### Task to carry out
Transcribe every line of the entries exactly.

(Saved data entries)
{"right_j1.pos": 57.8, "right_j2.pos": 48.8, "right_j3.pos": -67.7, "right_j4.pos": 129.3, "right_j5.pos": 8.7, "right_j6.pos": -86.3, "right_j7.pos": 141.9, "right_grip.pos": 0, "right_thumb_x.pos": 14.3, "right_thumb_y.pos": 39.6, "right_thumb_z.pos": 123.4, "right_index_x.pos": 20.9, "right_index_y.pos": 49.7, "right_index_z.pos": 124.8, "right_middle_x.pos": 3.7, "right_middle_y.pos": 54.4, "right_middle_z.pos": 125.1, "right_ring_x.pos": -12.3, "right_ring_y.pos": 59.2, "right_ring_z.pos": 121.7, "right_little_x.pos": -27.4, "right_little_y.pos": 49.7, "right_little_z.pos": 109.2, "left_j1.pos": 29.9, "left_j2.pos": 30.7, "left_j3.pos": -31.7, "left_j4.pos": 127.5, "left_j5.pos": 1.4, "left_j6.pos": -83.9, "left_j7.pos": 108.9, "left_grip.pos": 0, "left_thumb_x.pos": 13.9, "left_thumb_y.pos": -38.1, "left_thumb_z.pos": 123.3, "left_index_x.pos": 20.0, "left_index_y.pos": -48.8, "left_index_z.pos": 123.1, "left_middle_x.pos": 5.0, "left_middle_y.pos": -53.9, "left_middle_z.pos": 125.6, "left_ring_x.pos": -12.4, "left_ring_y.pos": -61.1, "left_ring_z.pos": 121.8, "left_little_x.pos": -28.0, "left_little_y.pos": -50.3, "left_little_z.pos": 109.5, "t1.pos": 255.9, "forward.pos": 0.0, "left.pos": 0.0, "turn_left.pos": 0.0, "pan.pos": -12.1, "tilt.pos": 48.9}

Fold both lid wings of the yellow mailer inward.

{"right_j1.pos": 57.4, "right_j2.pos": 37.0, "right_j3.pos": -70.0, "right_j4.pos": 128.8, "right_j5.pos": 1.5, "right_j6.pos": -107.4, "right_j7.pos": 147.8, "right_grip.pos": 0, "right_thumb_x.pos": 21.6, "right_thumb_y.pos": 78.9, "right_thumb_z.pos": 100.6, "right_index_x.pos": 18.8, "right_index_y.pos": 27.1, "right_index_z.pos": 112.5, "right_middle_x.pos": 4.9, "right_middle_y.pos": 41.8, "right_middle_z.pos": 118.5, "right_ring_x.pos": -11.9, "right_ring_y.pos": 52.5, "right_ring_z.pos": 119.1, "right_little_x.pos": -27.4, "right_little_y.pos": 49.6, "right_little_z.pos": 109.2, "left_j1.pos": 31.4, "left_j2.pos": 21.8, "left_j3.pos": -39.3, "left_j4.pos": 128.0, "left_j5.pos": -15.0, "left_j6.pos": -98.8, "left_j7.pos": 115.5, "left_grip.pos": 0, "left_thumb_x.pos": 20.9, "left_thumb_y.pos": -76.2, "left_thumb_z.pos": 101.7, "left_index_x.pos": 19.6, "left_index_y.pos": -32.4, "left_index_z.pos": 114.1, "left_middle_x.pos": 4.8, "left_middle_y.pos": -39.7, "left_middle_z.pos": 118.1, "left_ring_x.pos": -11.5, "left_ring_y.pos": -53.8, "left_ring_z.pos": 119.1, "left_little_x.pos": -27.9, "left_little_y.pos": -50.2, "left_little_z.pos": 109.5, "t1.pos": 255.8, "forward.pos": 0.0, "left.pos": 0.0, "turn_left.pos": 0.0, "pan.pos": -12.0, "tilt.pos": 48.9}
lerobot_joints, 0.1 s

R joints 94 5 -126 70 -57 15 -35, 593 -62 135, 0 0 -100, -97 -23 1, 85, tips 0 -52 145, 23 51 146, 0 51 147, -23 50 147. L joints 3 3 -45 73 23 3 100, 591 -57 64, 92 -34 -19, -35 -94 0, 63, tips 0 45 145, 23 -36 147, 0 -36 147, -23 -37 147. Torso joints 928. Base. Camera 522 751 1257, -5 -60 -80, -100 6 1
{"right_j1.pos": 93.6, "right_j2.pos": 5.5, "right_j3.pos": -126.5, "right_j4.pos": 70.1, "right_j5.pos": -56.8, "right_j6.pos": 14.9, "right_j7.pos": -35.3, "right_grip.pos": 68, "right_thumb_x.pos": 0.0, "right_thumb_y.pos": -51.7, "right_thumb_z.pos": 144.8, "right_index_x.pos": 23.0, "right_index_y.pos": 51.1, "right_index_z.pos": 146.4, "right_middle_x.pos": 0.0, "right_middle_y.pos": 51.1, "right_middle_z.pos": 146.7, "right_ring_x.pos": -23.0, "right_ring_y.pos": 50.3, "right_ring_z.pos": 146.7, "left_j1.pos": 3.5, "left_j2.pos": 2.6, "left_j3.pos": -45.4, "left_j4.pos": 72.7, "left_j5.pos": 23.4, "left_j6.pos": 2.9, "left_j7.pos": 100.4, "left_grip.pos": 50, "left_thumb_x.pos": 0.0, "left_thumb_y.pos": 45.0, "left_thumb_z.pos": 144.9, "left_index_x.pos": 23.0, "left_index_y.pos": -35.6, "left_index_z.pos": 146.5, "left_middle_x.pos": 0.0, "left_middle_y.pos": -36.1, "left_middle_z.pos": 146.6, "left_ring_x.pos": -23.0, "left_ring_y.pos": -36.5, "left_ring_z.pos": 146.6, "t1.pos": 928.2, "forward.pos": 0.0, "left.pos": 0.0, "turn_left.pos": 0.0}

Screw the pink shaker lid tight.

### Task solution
{"right_j1.pos": 57.8, "right_j2.pos": 48.8, "right_j3.pos": -67.7, "right_j4.pos": 129.3, "right_j5.pos": 8.7, "right_j6.pos": -86.3, "right_j7.pos": 141.9, "right_grip.pos": 0, "right_thumb_x.pos": 14.3, "right_thumb_y.pos": 39.6, "right_thumb_z.pos": 123.4, "right_index_x.pos": 20.9, "right_index_y.pos": 49.7, "right_index_z.pos": 124.8, "right_middle_x.pos": 3.7, "right_middle_y.pos": 54.4, "right_middle_z.pos": 125.1, "right_ring_x.pos": -12.3, "right_ring_y.pos": 59.2, "right_ring_z.pos": 121.7, "right_little_x.pos": -27.4, "right_little_y.pos": 49.7, "right_little_z.pos": 109.2, "left_j1.pos": 29.9, "left_j2.pos": 30.7, "left_j3.pos": -31.7, "left_j4.pos": 127.5, "left_j5.pos": 1.4, "left_j6.pos": -83.9, "left_j7.pos": 108.9, "left_grip.pos": 0, "left_thumb_x.pos": 13.9, "left_thumb_y.pos": -38.1, "left_thumb_z.pos": 123.3, "left_index_x.pos": 20.0, "left_index_y.pos": -48.8, "left_index_z.pos": 123.1, "left_middle_x.pos": 5.0, "left_middle_y.pos": -53.9, "left_middle_z.pos": 125.6, "left_ring_x.pos": -12.4, "left_ring_y.pos": -61.1, "left_ring_z.pos": 121.8, "left_little_x.pos": -28.0, "left_little_y.pos": -50.3, "left_little_z.pos": 109.5, "t1.pos": 255.9, "forward.pos": 0.0, "left.pos": 0.0, "turn_left.pos": 0.0, "pan.pos": -12.1, "tilt.pos": 48.9}

Fold both lid wings of the yellow mailer inward.

{"right_j1.pos": 57.4, "right_j2.pos": 37.0, "right_j3.pos": -70.0, "right_j4.pos": 128.8, "right_j5.pos": 1.5, "right_j6.pos": -107.4, "right_j7.pos": 147.8, "right_grip.pos": 0, "right_thumb_x.pos": 21.6, "right_thumb_y.pos": 78.9, "right_thumb_z.pos": 100.6, "right_index_x.pos": 18.8, "right_index_y.pos": 27.1, "right_index_z.pos": 112.5, "right_middle_x.pos": 4.9, "right_middle_y.pos": 41.8, "right_middle_z.pos": 118.5, "right_ring_x.pos": -11.9, "right_ring_y.pos": 52.5, "right_ring_z.pos": 119.1, "right_little_x.pos": -27.4, "right_little_y.pos": 49.6, "right_little_z.pos": 109.2, "left_j1.pos": 31.4, "left_j2.pos": 21.8, "left_j3.pos": -39.3, "left_j4.pos": 128.0, "left_j5.pos": -15.0, "left_j6.pos": -98.8, "left_j7.pos": 115.5, "left_grip.pos": 0, "left_thumb_x.pos": 20.9, "left_thumb_y.pos": -76.2, "left_thumb_z.pos": 101.7, "left_index_x.pos": 19.6, "left_index_y.pos": -32.4, "left_index_z.pos": 114.1, "left_middle_x.pos": 4.8, "left_middle_y.pos": -39.7, "left_middle_z.pos": 118.1, "left_ring_x.pos": -11.5, "left_ring_y.pos": -53.8, "left_ring_z.pos": 119.1, "left_little_x.pos": -27.9, "left_little_y.pos": -50.2, "left_little_z.pos": 109.5, "t1.pos": 255.8, "forward.pos": 0.0, "left.pos": 0.0, "turn_left.pos": 0.0, "pan.pos": -12.0, "tilt.pos": 48.9}
lerobot_joints, 0.1 s

R joints 94 5 -126 70 -57 15 -35, 593 -62 135, 0 0 -100, -97 -23 1, 85, tips 0 -52 145, 23 51 146, 0 51 147, -23 50 147. L joints 3 3 -45 73 23 3 100, 591 -57 64, 92 -34 -19, -35 -94 0, 63, tips 0 45 145, 23 -36 147, 0 -36 147, -23 -37 147. Torso joints 928. Base. Camera 522 751 1257, -5 -60 -80, -100 6 1
{"right_j1.pos": 93.6, "right_j2.pos": 5.5, "right_j3.pos": -126.5, "right_j4.pos": 70.1, "right_j5.pos": -56.8, "right_j6.pos": 14.9, "right_j7.pos": -35.3, "right_grip.pos": 68, "right_thumb_x.pos": 0.0, "right_thumb_y.pos": -51.7, "right_thumb_z.pos": 144.8, "right_index_x.pos": 23.0, "right_index_y.pos": 51.1, "right_index_z.pos": 146.4, "right_middle_x.pos": 0.0, "right_middle_y.pos": 51.1, "right_middle_z.pos": 146.7, "right_ring_x.pos": -23.0, "right_ring_y.pos": 50.3, "right_ring_z.pos": 146.7, "left_j1.pos": 3.5, "left_j2.pos": 2.6, "left_j3.pos": -45.4, "left_j4.pos": 72.7, "left_j5.pos": 23.4, "left_j6.pos": 2.9, "left_j7.pos": 100.4, "left_grip.pos": 50, "left_thumb_x.pos": 0.0, "left_thumb_y.pos": 45.0, "left_thumb_z.pos": 144.9, "left_index_x.pos": 23.0, "left_index_y.pos": -35.6, "left_index_z.pos": 146.5, "left_middle_x.pos": 0.0, "left_middle_y.pos": -36.1, "left_middle_z.pos": 146.6, "left_ring_x.pos": -23.0, "left_ring_y.pos": -36.5, "left_ring_z.pos": 146.6, "t1.pos": 928.2, "forward.pos": 0.0, "left.pos": 0.0, "turn_left.pos": 0.0}

Screw the pink shaker lid tight.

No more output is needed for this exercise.